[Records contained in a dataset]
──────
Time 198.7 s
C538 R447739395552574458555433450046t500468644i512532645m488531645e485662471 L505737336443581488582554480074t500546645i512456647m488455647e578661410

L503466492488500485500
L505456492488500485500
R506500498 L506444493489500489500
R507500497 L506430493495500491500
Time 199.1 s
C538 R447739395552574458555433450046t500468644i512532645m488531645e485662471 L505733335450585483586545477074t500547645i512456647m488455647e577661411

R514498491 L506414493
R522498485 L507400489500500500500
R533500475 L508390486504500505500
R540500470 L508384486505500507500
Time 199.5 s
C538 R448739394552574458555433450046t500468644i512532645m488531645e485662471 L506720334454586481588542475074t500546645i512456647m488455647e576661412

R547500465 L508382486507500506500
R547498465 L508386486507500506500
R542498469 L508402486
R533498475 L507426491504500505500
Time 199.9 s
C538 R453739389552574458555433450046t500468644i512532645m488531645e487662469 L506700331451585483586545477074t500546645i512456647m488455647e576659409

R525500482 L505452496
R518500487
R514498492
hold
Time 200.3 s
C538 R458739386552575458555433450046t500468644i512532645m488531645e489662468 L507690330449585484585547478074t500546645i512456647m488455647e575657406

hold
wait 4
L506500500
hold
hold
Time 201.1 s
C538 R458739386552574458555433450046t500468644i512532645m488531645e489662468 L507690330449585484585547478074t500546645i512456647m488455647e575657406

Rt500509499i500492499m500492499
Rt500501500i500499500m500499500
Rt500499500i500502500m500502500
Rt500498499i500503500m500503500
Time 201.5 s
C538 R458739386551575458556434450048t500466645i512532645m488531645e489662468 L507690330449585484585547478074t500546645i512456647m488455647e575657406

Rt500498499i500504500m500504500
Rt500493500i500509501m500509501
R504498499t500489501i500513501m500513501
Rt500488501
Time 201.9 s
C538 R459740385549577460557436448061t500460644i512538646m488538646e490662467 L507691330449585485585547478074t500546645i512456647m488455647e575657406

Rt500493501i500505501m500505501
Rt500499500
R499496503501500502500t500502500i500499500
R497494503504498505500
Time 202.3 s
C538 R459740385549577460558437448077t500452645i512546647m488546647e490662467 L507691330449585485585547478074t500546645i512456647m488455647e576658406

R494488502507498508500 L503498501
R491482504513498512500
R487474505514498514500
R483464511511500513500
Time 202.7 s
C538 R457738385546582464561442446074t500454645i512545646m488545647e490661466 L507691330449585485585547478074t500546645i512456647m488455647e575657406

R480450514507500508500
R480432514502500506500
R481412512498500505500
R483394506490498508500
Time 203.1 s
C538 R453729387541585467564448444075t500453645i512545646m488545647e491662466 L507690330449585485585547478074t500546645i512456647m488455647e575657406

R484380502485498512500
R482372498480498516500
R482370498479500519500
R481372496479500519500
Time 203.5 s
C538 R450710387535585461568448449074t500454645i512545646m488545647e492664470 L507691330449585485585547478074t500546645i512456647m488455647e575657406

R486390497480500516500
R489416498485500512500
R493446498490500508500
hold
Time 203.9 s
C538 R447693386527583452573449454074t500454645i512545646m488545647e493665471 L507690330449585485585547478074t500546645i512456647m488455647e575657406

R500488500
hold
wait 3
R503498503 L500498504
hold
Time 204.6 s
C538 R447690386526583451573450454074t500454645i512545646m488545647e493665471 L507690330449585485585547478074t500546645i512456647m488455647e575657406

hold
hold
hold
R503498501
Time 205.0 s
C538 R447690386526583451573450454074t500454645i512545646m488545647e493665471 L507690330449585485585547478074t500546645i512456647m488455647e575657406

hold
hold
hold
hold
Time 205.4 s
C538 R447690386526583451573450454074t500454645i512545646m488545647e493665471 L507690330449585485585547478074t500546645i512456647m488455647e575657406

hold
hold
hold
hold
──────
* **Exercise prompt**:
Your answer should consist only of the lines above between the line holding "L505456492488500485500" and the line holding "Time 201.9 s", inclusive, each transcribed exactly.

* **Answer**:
L505456492488500485500
R506500498 L506444493489500489500
R507500497 L506430493495500491500
Time 199.1 s
C538 R447739395552574458555433450046t500468644i512532645m488531645e485662471 L505733335450585483586545477074t500547645i512456647m488455647e577661411

R514498491 L506414493
R522498485 L507400489500500500500
R533500475 L508390486504500505500
R540500470 L508384486505500507500
Time 199.5 s
C538 R448739394552574458555433450046t500468644i512532645m488531645e485662471 L506720334454586481588542475074t500546645i512456647m488455647e576661412

R547500465 L508382486507500506500
R547498465 L508386486507500506500
R542498469 L508402486
R533498475 L507426491504500505500
Time 199.9 s
C538 R453739389552574458555433450046t500468644i512532645m488531645e487662469 L506700331451585483586545477074t500546645i512456647m488455647e576659409

R525500482 L505452496
R518500487
R514498492
hold
Time 200.3 s
C538 R458739386552575458555433450046t500468644i512532645m488531645e489662468 L507690330449585484585547478074t500546645i512456647m488455647e575657406

hold
wait 4
L506500500
hold
hold
Time 201.1 s
C538 R458739386552574458555433450046t500468644i512532645m488531645e489662468 L507690330449585484585547478074t500546645i512456647m488455647e575657406

Rt500509499i500492499m500492499
Rt500501500i500499500m500499500
Rt500499500i500502500m500502500
Rt500498499i500503500m500503500
Time 201.5 s
C538 R458739386551575458556434450048t500466645i512532645m488531645e489662468 L507690330449585484585547478074t500546645i512456647m488455647e575657406

Rt500498499i500504500m500504500
Rt500493500i500509501m500509501
R504498499t500489501i500513501m500513501
Rt500488501
Time 201.9 s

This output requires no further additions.